On Tuesday July 18, 2017 at approximately 12pm PDT, the xMatters monitoring tools alerts the Client Assistance team to an issue with a component in one of the North American data centers. While investigating the issue, they began receiving reports from some clients about delays in notification delivery for all device types. Some clients may have also experienced a brief service disruption (less than 10 minutes) when accessing the xMatters web user interface or injecting an event.
Why did it happen?
The root cause of this issue occurred within the xMatters component responsible for creating notifications in one of the North American data centers. Due to an unanticipated level of usage (based on observed growth trends, past requirements, and available indicators), the system required an unusual amount of time to process requests when the component's capacity spiked past the monitoring threshold and approached its configured limit.
How did we respond?
As soon as the xMatters Client Assistance team was alerted, they notified the Operations team, initiated the internal Major Incident Management process, and posted a bulletin to the xMatters status page. The incident response teams began simultaneously investigating the underlying cause and working to restore service for clients. The investigation quickly identified an issue with the service responsible for determining where to deliver notifications. Despite the high-availability, redundant configuration of the service, the notification queues had increased to levels that were causing significant delays in notification delivery. During initial efforts to remediate the issue, the incident team attempted to rebalance the service's components to allow notification queues to be processed normally. After multiple attempts resulted in only marginal improvements, the teams initiated the automated process to begin promoting clients to an alternate data center within North America.
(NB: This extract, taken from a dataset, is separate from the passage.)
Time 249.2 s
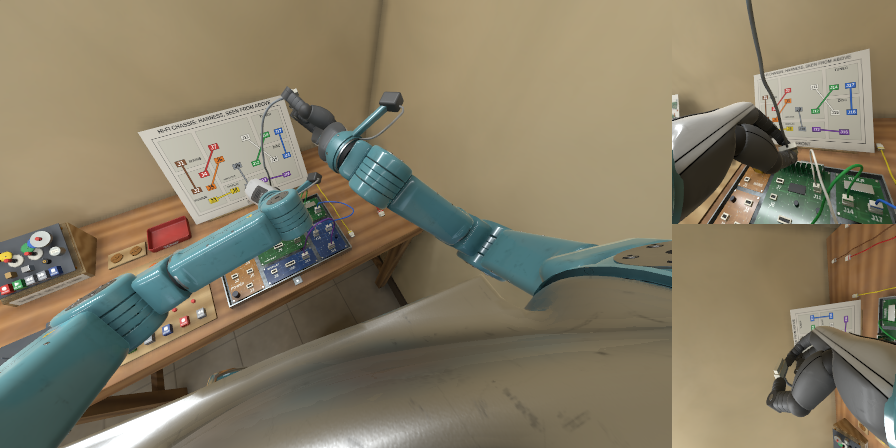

During this process, some clients may have experienced a brief disruption in their ability to access the web user interface or to inject an event.
While the promotion process was underway, the investigation discovered a service configuration that required an unexpected amount of resources during peak periods of load. To mitigate the issue as quickly as possible, the incident team reallocated additional resources to the notification service components. As the service began to clear the queued notifications, the team suspended any further client promotions to the alternate data center. The xMatters teams continued to monitor the queues closely until they could confirm that the system was again delivering notifications without delay and that all services had been restored.
What are we doing to prevent it from happening again?
To prevent this issue from happening again in the future, xMatters will perform the following actions:
Ensure all resolution service components have necessary available resources. (Completed throughout North America data centers.)
Review and revise potential component changes to improve resiliency under different situations. (Engineering work is currently in progress - tentatively scheduled to deploy mid-August 2017.)
Increase monitoring thresholds to identify any latency with notification delivery earlier in the process. (Complete.)
Review service metrics used to predict thresholds and usage limits. (Ongoing)
xMatters strives to provide high availability to our clients and we recognize that reliability of services is of utmost importance to our customers and their businesses. xMatters is committed to improving our resiliency and investing in the tools and processes required to prevent and minimize service disruptions.
2017-07-18 12:00 - xMatters Client Assistance begins receiving alerts from the monitoring tools; clients report delays in their notifications.
2017-07-18 12:18 - xMatters Operations identifies an issue with a component responsible for delivery notifications.
2017-07-18 12:19 - Internal Major incident process is initiated.
2017-07-18 12:23 - Support bulletin is posted: http://status.xmatters.com/incidents/cqjzcm4m47zj
2017-07-18 13:20 - Rebalancing service components; marginal improvements to notification delivery.
2017-07-18 14:00 - Some clients promoted to alternate data center; services for those clients are restored.
2017-07-18 14:10 - Resources reallocated on the impacted service.
2017-07-18 14:29 - Notification delivery is back to normal levels; incident team continues to monitor to ensure all systems are back to normal.
2017-07-18 14:43 - All services are confirmed restored.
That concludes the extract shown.